As recently as 2000, the U.S. had a budget surplus, meaning it received more than it was spending every year at that point many economists envisioned the national debt could be paid off by 2012.
Behind the scenes, a secret report commissioned for the government indicated possible detrimental consequences of retiring the National debt
Paying off the national debt would mean the death of Treasury bonds, at that time they were considered the epicenter of the global economy.
Treasury securities are crucially important to the world financial system in a number of ways: banks buy them as low-risk assets, the Fed uses them for executing monetary policy, and mortgage interest rates vary based on Treasury rates.

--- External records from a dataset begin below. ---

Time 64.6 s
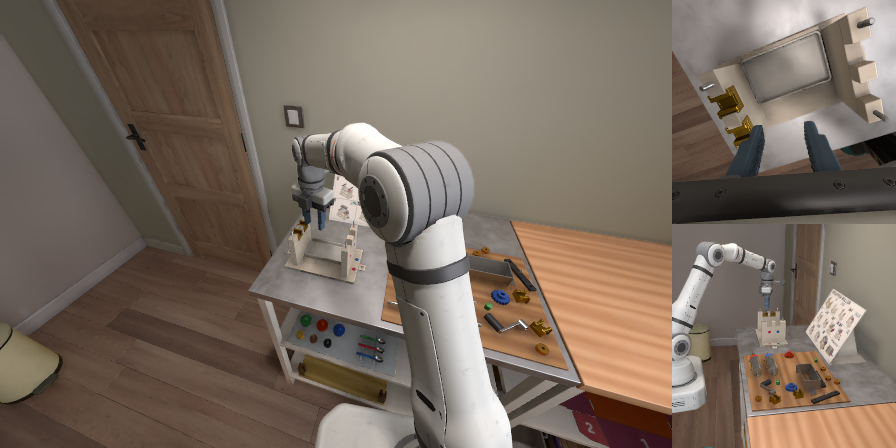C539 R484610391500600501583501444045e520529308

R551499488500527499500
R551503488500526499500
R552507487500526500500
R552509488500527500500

'It was a huge issue ... for not just the U.S. economy, but the global economy,' says Diane Lim Rogers, an economist in the Clinton administration.

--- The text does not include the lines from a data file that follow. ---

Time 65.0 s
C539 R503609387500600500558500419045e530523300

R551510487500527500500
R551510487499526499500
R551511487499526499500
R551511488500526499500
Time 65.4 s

Jason Seligman, an economist who wrote the report titled 'Life After Debt (PDF),' concluded it was a great idea to pay down the debt, but not to pay it off entirely.

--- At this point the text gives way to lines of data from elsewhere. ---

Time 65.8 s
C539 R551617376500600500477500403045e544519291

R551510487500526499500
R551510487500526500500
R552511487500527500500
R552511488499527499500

'There's such a thing as too much debt,' says Seligman. 'But also such a thing, perhaps, as too little.'
Read More: http://www.npr.org/blogs/money/2011/10/2...ent-report
So the decision to go to war every time someone farted crossways was actually a carefully crafted plan to bolster the worlds economy contrived by a think tank.
How's that working out in retrospect?
If there is no more national debt, and Treasury bonds became a thing of the past, does that really mean there is nothing for people to invest in? I smell BS, the economy was booming back then.